The ALS stratification challenge is running from June until the middle of September, and aims to spur the development of quantitative solutions to stratify ALS patients based on their disease progression or survival, said Avi Kremer, an ALS patient diagnosed in 2004 who with his friends established Prize4Life.

The organization, a non-profit dedicated to the discovery of treatments or a cure for ALS, uses financial incentives to attract people to the research and drive innovation.


Prize4Life is providing the largest open ALS clinical trials database in the world that will serve as the basis for the challenge, whose participants can access and analyze the data, work alone or in teams and share their ideas and analysis results with other participants.

The key goal of the challenge is to identify the attributes that differentiate ALS patients. Such information will help patients and families plan accordingly to increase their quality of life and will also help guide the development of stratified ALS clinical trials that could enroll specific ALS subgroups for the testing of new treatments.

The first of the challenges focuses on predicting the progression and survival of ALS patients. It will use a database of more than 8,000 cases as the “challenge training set” and feature several unpublished datasets that will be used for model validation.

“We believe the ALS stratification challenge holds great promise to unlock the mysteries of how ALS develops and accelerates, the development of ALS treatments, and a cure,” the organizers said on Sunday.

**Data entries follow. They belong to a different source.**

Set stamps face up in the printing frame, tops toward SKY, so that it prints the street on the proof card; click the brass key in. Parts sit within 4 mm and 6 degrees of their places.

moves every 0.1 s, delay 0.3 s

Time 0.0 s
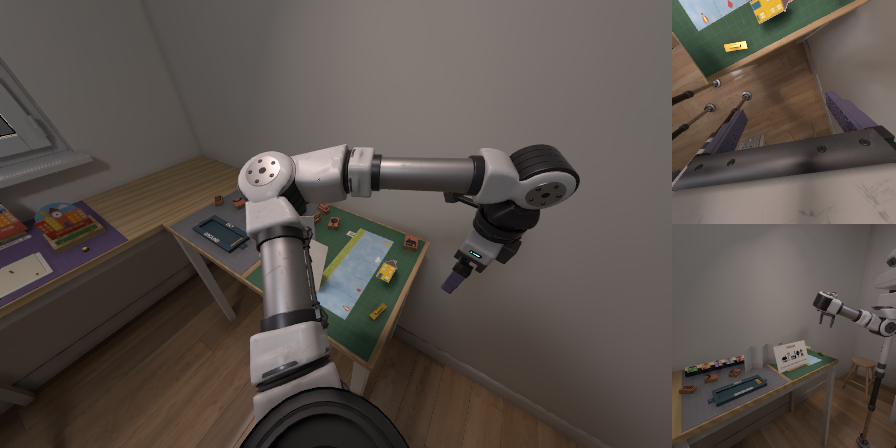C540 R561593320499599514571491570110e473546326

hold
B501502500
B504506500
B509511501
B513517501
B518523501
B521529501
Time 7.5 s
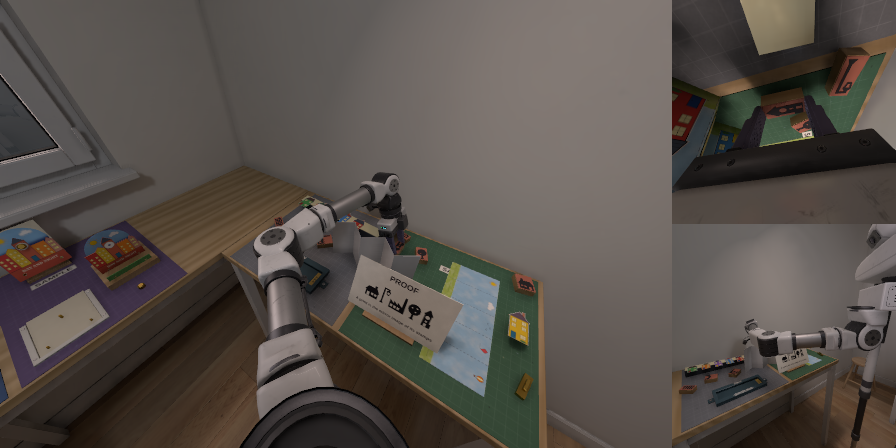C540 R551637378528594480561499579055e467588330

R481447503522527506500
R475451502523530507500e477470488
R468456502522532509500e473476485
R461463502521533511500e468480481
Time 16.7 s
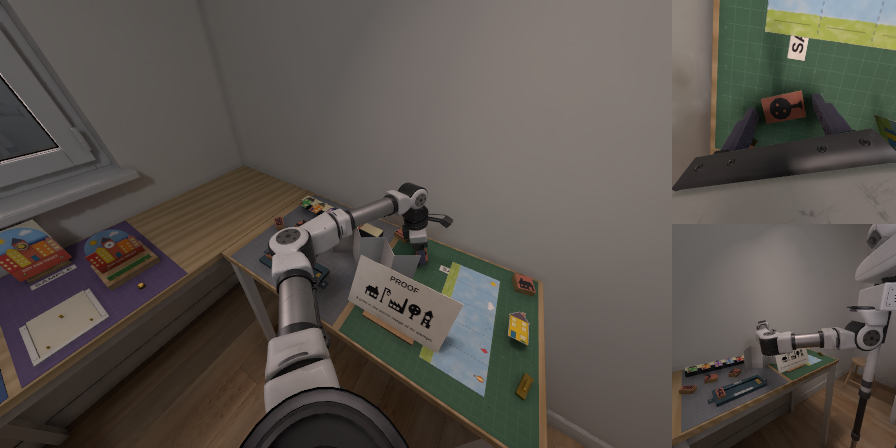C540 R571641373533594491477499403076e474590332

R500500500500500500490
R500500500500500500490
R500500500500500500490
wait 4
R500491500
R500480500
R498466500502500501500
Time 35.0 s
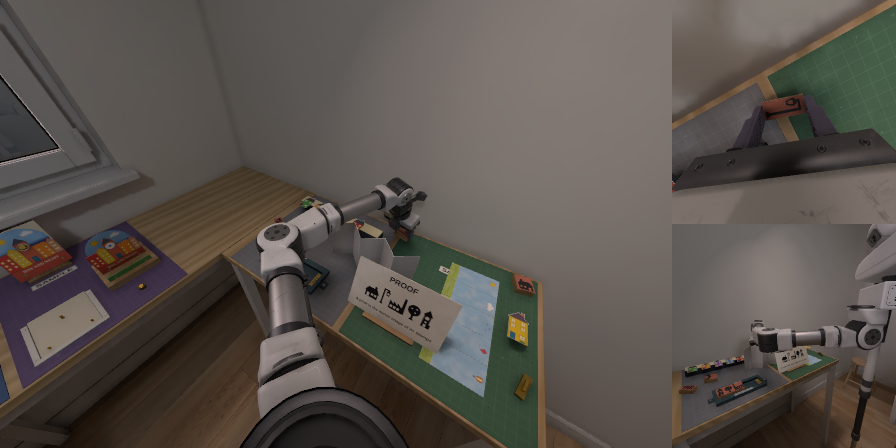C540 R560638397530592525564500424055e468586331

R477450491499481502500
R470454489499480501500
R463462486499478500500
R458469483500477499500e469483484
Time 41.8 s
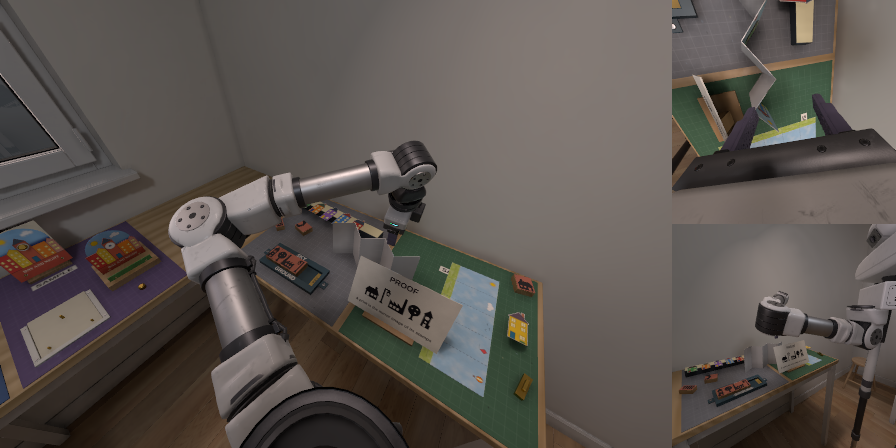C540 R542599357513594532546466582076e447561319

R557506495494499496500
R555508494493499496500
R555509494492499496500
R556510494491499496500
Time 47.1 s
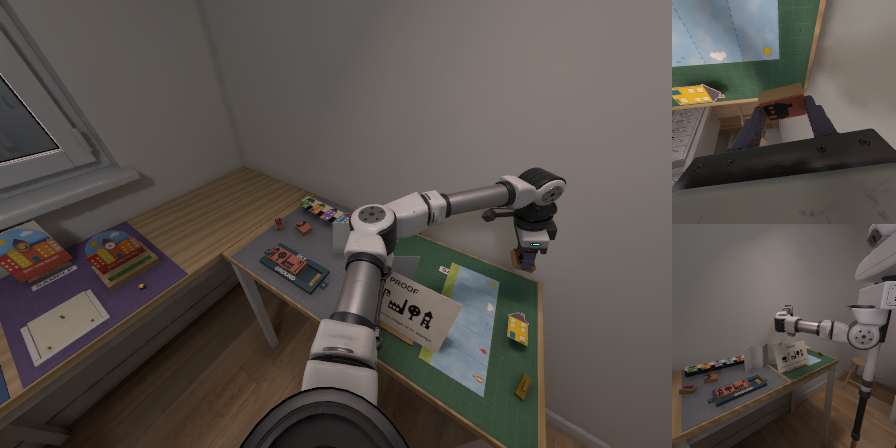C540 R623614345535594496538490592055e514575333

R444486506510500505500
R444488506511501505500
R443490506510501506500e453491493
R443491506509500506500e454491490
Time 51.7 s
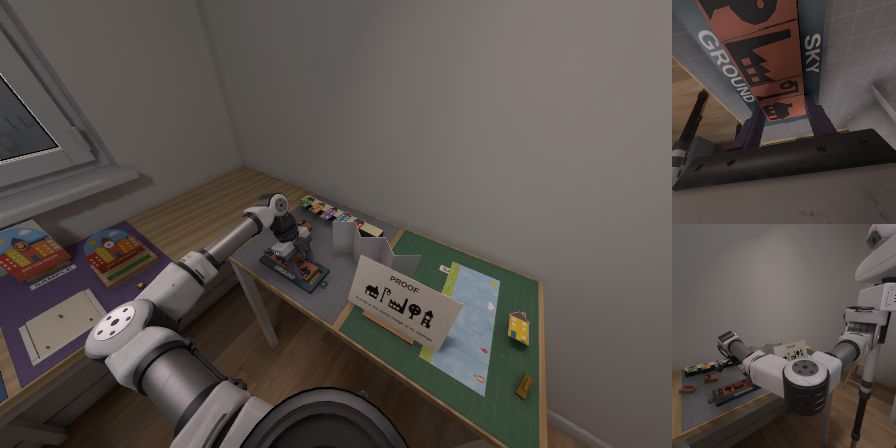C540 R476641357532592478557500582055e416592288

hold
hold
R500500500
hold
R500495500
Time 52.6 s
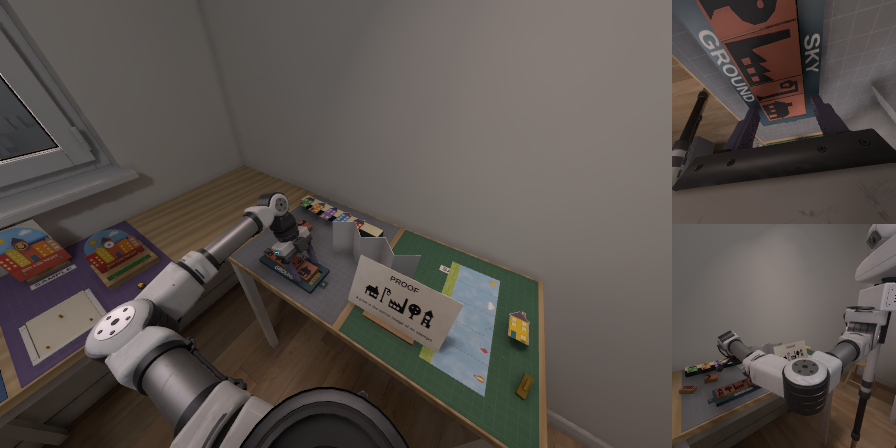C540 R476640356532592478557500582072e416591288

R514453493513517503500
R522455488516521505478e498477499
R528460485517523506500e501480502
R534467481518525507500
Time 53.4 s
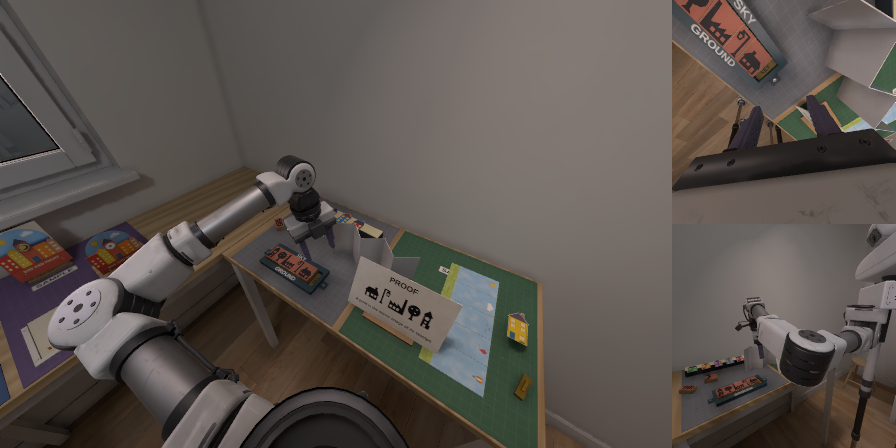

Without an ability to distinguish between patients with very different disease progressions, clinical trial efforts to evaluate potential new ALS treatments end up being expensive and doomed to failure.

The top-performing teams will each receive a $7,000 cash prize, be invited to present the winning model at DREAM’s conference this fall, and have the opportunity to co-author a challenge overview paper that the Nature Biotechnology journal has expressed interest in considering.

Sage Bionetworks is a nonprofit biomedical research organization that was founded in 2009 with a vision to promote innovations in personalized medicine by enabling a community-based approach to scientific inquiries and discoveries.

Prize4Life and DREAM have already demonstrated the power of open-science challenges to advance ALS disease research. The ALS Prediction Prize challenge conducted in 2012 had more than 1,000 registrants from 63 countries, and the winning approaches – described in an article in the November 2014 issue of Nature Biotechnology – outperformed the predictions of more than 12 expert ALS clinicians.

Leading research-based bio-pharmaceutical companies Biogen and Eli Lilly are helping fund the challenge effort and providing key advice, and IBM is providing cloud computing.

The cash prizes for the challenge were raised by running a crowdfunding campaign called “Fund the Prize” that ran in last fall and succeeded in raising $28,000.